Using the SelectFields operator in Java
// Create the select fields operator
SelectFields select = graph.add(new SelectFields());
select.setFieldNames(Arrays.asList("field4", "field1"));

// Connect the source port to the select fields operator
graph.connect(source, select.getInput());

// Connect select fields output to a downstream operator.
// This data only contains "field1" and "field4".
graph.connect(select.getOutput(), target);
Using the SelectFields operator in RushScript
// Select fields: field4, field1 in that order
var results = dr.selectFields(data, {fieldNames:['field4', 'field1']});
Properties
The SelectFields operator provides one property.
Name
Type
Description
fieldNames
List<String>
The names of the fields to retain from the input data.
Ports
The SelectFields operator provides a single input port.
Name
Type
Get Method
Description
input
getInput()
The input data.
The SelectFields operator provides a single output port.
Name
Type
Get Method
Description
output
getOutput()
The data with the specified fields retained.
Using the RemapFields Operator to Rename Fields
The RemapFields operator rearranges and renames fields in a record.
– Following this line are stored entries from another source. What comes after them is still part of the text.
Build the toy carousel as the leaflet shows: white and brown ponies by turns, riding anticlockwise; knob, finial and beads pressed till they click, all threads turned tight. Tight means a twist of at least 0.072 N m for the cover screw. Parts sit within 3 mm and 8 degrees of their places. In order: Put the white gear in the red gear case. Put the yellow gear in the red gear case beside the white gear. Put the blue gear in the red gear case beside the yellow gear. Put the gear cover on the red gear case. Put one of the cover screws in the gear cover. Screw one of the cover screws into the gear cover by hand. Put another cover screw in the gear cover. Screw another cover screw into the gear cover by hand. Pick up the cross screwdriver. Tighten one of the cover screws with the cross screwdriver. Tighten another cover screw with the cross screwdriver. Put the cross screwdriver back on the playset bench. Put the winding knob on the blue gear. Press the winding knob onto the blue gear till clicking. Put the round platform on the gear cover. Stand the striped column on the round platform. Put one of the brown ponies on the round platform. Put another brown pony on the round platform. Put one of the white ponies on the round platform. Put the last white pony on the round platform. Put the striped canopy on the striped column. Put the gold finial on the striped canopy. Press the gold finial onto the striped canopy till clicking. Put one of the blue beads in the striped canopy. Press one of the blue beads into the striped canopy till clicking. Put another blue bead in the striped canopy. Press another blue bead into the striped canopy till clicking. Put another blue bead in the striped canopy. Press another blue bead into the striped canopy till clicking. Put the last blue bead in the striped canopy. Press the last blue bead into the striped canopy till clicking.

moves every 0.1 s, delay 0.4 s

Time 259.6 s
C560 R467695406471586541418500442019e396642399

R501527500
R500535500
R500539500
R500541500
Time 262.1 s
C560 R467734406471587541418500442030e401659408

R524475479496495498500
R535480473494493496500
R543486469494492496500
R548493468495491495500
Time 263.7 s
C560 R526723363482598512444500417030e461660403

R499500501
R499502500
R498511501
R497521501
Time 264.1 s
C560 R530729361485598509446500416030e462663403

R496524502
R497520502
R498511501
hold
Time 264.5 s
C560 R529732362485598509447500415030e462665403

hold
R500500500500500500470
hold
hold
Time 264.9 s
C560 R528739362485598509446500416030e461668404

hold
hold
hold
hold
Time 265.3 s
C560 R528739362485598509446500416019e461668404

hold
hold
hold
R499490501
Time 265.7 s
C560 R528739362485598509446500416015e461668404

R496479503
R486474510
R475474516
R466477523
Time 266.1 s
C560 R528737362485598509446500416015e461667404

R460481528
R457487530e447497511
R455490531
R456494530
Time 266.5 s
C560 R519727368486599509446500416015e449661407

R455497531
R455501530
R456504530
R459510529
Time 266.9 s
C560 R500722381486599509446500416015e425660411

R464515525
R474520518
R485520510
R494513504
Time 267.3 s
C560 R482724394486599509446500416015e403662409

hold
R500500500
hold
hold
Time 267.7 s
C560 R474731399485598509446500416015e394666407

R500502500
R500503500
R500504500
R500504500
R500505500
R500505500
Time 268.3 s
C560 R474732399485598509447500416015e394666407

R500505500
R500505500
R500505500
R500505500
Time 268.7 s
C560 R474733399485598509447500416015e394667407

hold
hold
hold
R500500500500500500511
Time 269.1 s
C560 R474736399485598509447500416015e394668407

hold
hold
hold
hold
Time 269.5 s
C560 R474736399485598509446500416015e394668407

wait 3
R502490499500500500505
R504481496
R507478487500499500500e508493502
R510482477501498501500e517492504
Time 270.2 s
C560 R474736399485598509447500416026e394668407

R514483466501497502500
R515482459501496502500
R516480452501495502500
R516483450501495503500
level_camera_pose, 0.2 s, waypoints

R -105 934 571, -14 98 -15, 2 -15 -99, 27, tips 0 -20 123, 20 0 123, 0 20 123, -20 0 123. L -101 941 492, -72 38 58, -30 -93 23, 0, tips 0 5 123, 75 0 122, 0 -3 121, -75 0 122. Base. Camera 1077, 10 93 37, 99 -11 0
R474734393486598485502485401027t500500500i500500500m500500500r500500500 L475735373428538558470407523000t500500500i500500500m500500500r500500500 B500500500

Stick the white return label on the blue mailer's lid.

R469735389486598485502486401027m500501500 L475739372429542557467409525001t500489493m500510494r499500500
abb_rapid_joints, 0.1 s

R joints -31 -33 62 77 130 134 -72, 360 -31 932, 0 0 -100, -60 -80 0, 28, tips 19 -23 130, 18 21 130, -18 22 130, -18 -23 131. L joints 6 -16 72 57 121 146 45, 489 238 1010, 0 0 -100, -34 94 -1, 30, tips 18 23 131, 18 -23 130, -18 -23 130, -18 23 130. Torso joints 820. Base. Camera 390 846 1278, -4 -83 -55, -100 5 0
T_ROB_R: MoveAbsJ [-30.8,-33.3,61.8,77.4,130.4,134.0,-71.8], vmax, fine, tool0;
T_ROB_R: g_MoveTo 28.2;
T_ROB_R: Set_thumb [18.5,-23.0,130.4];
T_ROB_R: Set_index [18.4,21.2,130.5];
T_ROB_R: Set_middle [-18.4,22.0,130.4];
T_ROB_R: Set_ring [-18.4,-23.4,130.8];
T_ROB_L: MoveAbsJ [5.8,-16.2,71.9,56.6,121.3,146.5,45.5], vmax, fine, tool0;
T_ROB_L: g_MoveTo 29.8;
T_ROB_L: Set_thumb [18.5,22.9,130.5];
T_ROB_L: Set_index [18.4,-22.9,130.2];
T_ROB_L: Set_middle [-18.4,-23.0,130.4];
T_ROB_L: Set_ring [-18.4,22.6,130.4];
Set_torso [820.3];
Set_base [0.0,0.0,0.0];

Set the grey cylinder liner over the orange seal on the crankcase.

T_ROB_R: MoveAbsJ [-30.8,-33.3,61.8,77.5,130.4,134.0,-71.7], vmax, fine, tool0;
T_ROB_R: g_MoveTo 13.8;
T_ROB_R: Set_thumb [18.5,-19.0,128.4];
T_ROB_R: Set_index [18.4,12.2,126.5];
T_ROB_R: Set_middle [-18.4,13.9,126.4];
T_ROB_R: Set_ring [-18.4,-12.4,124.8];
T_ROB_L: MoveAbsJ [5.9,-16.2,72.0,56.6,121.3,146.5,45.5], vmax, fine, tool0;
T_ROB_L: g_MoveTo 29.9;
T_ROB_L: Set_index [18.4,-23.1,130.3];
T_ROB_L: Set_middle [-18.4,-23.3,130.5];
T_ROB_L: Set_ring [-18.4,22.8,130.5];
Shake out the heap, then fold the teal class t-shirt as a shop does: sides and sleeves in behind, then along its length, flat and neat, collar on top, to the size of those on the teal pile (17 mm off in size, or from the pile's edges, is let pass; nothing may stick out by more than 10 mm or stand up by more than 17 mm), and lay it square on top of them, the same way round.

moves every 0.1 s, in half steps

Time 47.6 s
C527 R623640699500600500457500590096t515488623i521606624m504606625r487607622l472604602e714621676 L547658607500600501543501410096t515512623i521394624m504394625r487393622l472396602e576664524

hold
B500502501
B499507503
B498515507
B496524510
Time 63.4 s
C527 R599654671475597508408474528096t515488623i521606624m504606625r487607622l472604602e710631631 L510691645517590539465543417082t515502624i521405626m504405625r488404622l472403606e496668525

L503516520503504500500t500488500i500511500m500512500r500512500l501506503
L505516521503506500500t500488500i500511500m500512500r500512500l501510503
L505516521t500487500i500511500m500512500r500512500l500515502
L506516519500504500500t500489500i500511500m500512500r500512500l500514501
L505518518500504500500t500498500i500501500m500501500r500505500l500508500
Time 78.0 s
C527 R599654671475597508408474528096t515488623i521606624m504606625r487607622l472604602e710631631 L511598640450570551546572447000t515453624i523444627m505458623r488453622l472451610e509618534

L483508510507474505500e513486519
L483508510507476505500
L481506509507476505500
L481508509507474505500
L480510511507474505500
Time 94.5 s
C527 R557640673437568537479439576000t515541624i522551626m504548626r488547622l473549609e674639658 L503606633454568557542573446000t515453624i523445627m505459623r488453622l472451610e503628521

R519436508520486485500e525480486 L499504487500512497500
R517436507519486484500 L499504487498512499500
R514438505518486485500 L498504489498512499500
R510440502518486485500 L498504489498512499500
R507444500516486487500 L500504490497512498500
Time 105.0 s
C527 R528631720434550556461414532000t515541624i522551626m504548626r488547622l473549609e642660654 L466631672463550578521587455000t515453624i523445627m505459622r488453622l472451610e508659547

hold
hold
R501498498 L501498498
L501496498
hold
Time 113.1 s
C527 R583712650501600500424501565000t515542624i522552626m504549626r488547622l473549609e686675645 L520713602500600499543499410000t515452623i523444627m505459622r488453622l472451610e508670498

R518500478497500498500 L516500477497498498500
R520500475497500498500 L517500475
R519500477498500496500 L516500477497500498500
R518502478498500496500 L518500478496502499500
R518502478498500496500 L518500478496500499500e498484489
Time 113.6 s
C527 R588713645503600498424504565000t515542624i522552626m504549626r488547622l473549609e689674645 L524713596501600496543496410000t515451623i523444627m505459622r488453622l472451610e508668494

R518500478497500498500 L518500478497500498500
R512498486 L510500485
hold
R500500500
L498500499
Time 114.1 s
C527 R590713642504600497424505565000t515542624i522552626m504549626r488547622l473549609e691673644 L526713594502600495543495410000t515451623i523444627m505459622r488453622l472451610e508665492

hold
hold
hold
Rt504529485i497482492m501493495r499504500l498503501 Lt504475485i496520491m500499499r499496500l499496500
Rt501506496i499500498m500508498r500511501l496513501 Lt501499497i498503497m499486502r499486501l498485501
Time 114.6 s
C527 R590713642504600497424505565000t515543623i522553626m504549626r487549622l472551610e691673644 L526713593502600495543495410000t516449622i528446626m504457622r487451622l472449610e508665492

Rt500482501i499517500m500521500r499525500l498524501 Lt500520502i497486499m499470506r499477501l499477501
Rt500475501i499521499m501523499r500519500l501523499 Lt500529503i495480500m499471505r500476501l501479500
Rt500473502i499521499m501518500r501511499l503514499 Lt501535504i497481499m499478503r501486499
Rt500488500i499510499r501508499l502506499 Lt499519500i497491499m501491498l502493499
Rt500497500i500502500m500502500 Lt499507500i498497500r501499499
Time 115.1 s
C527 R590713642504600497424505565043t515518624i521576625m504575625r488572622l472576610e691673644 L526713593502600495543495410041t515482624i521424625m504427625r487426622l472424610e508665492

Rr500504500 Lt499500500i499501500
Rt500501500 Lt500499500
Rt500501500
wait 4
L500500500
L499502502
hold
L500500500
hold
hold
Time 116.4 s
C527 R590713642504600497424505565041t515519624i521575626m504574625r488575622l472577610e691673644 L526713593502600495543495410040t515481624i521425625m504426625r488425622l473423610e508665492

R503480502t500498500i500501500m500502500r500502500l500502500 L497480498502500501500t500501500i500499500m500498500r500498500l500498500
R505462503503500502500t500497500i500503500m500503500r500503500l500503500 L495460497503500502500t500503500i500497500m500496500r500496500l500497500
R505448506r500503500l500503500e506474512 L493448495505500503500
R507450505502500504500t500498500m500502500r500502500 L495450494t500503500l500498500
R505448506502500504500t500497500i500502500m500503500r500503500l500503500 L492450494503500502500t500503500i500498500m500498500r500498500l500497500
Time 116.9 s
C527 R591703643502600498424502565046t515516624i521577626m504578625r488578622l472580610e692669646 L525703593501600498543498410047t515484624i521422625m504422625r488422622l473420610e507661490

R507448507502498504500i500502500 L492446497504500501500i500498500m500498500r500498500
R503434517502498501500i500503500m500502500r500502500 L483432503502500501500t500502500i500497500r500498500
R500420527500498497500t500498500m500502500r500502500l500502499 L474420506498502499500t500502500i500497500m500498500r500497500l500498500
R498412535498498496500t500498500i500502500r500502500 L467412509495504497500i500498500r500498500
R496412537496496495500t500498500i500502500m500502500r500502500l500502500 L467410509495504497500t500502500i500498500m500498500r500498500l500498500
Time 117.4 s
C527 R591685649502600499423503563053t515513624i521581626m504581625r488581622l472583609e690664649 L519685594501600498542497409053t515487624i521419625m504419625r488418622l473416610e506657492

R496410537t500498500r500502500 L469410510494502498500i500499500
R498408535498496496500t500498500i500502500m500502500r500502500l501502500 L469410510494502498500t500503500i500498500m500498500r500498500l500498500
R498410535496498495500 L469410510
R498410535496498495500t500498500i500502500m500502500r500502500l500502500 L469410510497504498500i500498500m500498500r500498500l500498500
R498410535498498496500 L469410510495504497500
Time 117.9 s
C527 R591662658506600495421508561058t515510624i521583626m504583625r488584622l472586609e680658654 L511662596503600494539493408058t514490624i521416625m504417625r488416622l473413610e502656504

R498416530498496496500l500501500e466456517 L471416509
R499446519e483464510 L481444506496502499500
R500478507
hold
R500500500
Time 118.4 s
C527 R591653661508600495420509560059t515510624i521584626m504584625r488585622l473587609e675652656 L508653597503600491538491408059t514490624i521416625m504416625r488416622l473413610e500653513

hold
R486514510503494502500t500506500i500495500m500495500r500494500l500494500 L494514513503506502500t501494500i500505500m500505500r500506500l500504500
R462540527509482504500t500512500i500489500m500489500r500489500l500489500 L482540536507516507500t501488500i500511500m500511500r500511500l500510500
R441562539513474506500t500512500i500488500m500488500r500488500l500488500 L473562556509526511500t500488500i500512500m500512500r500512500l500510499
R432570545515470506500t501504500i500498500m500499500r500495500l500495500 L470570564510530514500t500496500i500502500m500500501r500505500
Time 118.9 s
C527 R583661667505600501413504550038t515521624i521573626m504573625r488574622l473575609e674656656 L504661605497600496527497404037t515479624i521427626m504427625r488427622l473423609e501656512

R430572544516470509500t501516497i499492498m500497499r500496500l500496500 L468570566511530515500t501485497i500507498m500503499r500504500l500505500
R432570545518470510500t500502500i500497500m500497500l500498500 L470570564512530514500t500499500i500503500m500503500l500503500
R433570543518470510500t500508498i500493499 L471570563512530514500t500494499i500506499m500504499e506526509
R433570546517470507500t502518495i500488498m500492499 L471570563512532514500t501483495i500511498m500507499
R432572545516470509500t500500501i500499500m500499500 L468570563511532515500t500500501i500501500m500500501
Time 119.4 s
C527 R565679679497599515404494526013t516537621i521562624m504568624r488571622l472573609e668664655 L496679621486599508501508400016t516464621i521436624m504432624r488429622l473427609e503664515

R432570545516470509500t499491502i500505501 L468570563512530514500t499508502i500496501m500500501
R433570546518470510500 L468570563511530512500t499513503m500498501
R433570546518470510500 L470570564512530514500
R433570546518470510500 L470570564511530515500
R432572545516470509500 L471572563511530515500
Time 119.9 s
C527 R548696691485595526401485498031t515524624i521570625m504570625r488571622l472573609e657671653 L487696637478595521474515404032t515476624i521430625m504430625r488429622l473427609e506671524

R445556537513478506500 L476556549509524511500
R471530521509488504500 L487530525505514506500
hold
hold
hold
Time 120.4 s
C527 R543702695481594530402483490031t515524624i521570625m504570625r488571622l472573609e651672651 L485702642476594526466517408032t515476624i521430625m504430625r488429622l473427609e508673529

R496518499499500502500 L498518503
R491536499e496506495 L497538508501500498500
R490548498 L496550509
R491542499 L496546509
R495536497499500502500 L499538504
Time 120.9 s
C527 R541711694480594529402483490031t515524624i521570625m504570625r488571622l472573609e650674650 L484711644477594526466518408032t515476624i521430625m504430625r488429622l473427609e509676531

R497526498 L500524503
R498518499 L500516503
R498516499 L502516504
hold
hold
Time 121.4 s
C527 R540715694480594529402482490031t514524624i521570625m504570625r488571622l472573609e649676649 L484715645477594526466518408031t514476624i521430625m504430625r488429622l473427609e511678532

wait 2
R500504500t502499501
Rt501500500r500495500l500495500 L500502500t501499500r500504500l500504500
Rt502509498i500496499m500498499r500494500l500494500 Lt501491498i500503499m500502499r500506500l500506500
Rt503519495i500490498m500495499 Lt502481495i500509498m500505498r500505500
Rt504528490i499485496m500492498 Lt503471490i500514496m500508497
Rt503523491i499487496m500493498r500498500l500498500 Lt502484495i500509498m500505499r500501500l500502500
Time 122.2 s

Two options are provided for handling source fields not specifically referenced in the field renaming:
Unmapped fields are removed from the result. This achieves the same effect as combining the renaming operation with the SelectFields operator.
Unmapped fields are kept in the result, with the names of the fields remaining the same as in the source. For example, if the source schema is [A,B,C] and the mapping is {B -> Z}, the resulting schema will be [A,Z,C].
Code Example
The following code example creates a RemapFields operator and configures it using a convenience method on the FieldRemapping class. The input field named "source1" will be renamed to "target1". All other fields will be left unchanged.
Using the RemapFields operator in Java
// Create the remap fields operator
RemapFields remap = graph.add(new RemapFields());

// Use a FieldRemappings convenience method to specify that the
// given field should be renamed and all others dropped
remap.setFieldRemapping(FieldRemappings.reorder(FieldRemappings.map("source1","target1")));

// Connect the remap operator to a data source
graph.connect(source, remap.getInput());
Using the RemapFields operator in RushScript
// Define and apply the remapping
var remapping = FieldRemappings.reorder(FieldRemappings.map("source1", "target1"));
var dataRemap = dr.remapFields(data, {fieldRemapping:remapping});
Properties
The RemapFields operator provides one property.
Name
Type
Description
fieldRemapping
Defines how input fields should be mapped to output fields.
Ports
The RemapFields operator provides a single input port.
Name
Type
Get Method
Description
input
getInput()
The input data.
The RemapFields operator provides a single output port.
Name
Type
Get Method
Description
output
getOutput()
The data with fields renamed and possibly removed.
Using the SplitField Operator to Split Fields
The SplitField operator splits a string field into multiple fields based on a specified pattern.
The SplitField operator has three properties:
splitField—The name of the field to split. The field must be of type String.
splitPattern—A regular expression describing the delimiter used for splitting.
resultMapping—A map of integers to strings, detailed below.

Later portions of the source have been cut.